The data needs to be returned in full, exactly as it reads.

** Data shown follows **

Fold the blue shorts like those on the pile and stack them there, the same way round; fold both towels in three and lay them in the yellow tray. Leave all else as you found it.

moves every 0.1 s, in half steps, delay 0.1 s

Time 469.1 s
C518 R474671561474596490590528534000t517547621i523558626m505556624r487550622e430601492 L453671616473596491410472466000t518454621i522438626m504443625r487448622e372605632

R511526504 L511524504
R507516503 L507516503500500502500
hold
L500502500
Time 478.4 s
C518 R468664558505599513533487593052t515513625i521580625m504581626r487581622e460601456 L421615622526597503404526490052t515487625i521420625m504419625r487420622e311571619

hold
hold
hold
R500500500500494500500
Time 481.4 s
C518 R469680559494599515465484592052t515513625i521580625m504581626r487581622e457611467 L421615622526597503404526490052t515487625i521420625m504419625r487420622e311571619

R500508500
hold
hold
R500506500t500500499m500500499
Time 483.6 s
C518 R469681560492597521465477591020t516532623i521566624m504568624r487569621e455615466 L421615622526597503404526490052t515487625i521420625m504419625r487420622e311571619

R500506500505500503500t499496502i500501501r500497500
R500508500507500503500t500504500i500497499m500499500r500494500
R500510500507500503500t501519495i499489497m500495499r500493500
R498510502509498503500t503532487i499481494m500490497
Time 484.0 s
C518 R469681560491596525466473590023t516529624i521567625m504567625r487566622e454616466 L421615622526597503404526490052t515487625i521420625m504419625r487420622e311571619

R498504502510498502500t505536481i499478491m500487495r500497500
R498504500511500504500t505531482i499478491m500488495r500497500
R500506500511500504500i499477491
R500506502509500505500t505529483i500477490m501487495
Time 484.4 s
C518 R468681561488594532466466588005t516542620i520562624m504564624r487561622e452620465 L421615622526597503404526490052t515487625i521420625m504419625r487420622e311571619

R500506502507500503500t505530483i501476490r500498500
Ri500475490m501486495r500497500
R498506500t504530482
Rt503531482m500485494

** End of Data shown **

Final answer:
Fold the blue shorts like those on the pile and stack them there, the same way round; fold both towels in three and lay them in the yellow tray. Leave all else as you found it.

moves every 0.1 s, in half steps, delay 0.1 s

Time 469.1 s
C518 R474671561474596490590528534000t517547621i523558626m505556624r487550622e430601492 L453671616473596491410472466000t518454621i522438626m504443625r487448622e372605632

R511526504 L511524504
R507516503 L507516503500500502500
hold
L500502500
Time 478.4 s
C518 R468664558505599513533487593052t515513625i521580625m504581626r487581622e460601456 L421615622526597503404526490052t515487625i521420625m504419625r487420622e311571619

hold
hold
hold
R500500500500494500500
Time 481.4 s
C518 R469680559494599515465484592052t515513625i521580625m504581626r487581622e457611467 L421615622526597503404526490052t515487625i521420625m504419625r487420622e311571619

R500508500
hold
hold
R500506500t500500499m500500499
Time 483.6 s
C518 R469681560492597521465477591020t516532623i521566624m504568624r487569621e455615466 L421615622526597503404526490052t515487625i521420625m504419625r487420622e311571619

R500506500505500503500t499496502i500501501r500497500
R500508500507500503500t500504500i500497499m500499500r500494500
R500510500507500503500t501519495i499489497m500495499r500493500
R498510502509498503500t503532487i499481494m500490497
Time 484.0 s
C518 R469681560491596525466473590023t516529624i521567625m504567625r487566622e454616466 L421615622526597503404526490052t515487625i521420625m504419625r487420622e311571619

R498504502510498502500t505536481i499478491m500487495r500497500
R498504500511500504500t505531482i499478491m500488495r500497500
R500506500511500504500i499477491
R500506502509500505500t505529483i500477490m501487495
Time 484.4 s
C518 R468681561488594532466466588005t516542620i520562624m504564624r487561622e452620465 L421615622526597503404526490052t515487625i521420625m504419625r487420622e311571619

R500506502507500503500t505530483i501476490r500498500
Ri500475490m501486495r500497500
R498506500t504530482
Rt503531482m500485494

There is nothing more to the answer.